Will the sweeping reforms sweep through?
It’s being debated on television, in staff rooms and drawing rooms, and people have a variety of opinions about Union HRD Minister Kapil Sibal’s radical proposal to reform some aspects of school education. At the top of this list is the idea of making the CBSE class 10 board examinations optional, followed by exploring the possibility of a single nationwide board for class 12, and having an independent accreditation authority for school education.
Dealing with the class 10 examination is only the tip of this iceberg, but it has thrown open a variety of questions ranging from what examinations do for learning if anything, to what else needs to happen within schools to ensure that children emerge with the ability to handle and contribute to a complex social and economic system.

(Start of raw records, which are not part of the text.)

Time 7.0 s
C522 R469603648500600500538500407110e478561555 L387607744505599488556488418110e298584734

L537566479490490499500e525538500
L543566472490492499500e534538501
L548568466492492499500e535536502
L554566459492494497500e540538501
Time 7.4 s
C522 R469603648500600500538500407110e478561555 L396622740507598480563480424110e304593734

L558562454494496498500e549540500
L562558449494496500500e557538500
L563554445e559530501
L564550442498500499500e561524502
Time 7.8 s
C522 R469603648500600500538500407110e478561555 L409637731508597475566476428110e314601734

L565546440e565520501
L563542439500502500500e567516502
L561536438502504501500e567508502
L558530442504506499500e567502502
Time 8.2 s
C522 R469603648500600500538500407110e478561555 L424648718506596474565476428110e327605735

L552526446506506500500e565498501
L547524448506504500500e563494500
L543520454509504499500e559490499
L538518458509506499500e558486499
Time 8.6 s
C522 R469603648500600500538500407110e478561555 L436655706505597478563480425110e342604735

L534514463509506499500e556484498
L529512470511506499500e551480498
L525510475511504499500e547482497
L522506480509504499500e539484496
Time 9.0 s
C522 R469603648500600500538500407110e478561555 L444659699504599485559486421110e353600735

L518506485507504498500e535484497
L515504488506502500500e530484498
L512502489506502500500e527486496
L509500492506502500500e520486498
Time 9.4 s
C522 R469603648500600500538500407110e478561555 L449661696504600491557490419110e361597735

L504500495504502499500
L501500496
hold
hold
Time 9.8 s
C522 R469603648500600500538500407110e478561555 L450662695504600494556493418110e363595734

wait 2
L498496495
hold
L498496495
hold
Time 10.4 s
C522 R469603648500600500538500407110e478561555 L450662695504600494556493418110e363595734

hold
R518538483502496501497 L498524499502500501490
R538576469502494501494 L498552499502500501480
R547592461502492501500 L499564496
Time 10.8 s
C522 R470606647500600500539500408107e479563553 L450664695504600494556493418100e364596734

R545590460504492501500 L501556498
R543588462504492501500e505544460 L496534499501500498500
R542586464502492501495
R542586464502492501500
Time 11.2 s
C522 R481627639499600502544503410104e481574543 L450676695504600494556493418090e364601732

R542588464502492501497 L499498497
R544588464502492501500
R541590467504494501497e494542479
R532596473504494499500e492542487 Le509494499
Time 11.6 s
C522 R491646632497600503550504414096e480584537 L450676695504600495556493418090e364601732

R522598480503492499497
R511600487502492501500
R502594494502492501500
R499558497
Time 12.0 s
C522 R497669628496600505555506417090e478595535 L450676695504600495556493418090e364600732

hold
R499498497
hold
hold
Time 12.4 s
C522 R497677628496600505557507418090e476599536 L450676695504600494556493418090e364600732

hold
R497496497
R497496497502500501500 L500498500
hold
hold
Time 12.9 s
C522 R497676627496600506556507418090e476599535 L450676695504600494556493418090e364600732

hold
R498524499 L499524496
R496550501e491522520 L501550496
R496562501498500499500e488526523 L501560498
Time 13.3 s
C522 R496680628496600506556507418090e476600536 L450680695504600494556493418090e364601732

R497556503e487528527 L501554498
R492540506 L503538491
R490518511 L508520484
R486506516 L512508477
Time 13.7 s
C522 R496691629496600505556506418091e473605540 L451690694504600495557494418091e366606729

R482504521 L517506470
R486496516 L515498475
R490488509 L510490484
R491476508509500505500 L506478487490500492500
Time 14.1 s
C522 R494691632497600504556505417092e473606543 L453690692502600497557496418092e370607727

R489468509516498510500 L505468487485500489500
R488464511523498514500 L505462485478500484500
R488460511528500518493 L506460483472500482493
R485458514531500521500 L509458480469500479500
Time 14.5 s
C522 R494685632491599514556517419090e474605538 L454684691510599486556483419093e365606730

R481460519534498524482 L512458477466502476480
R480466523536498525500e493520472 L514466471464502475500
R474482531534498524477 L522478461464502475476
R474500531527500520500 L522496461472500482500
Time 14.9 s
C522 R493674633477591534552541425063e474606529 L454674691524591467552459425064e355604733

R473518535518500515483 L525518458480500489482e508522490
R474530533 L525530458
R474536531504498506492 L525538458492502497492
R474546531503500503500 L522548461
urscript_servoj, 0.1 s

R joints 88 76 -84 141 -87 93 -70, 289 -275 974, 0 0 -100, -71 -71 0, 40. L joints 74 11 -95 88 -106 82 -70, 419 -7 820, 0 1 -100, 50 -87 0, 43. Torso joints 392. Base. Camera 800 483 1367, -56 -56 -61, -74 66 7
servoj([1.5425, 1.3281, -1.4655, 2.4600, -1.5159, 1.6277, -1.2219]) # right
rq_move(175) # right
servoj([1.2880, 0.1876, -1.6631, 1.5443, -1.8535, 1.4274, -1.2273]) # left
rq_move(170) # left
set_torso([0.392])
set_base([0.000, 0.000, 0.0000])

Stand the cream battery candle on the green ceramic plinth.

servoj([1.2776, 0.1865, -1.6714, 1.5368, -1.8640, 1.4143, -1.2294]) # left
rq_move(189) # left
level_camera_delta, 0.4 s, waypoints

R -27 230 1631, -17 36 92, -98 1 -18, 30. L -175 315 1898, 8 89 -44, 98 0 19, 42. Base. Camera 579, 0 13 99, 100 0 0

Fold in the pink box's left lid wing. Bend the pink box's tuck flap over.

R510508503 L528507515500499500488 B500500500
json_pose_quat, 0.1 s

Mr. Sibal himself has emphasized that the debate is not about the exam per se, though that is what has attracted most attention, but that the debate is really about the kind of India we want, the kind of people we want as future citizens of India – recognising that this shaping of the future citizens happens in school. Clearly, there are many issues to be dissected and examined in detail at the national, state and local level before these proposals can begin to be formalised, let alone implemented. There are many stakeholders – parents, teachers, school administrators, textbook publishers and materials developers, and the children themselves – whose viewpoints matter and who need to be heard before any movement can happen. But the one big positive development here has been that for the first time, school education – its very fabric – is on the national agenda and is being talked about at length and in depth by people in power. It presents an opportunity for those of us committed to education reform to keep at these questions and try to demand that they be addressed – better teachers, better standards, better infrastructure – before we can even talk about what the removal of the pressures signified by the board examination can signify!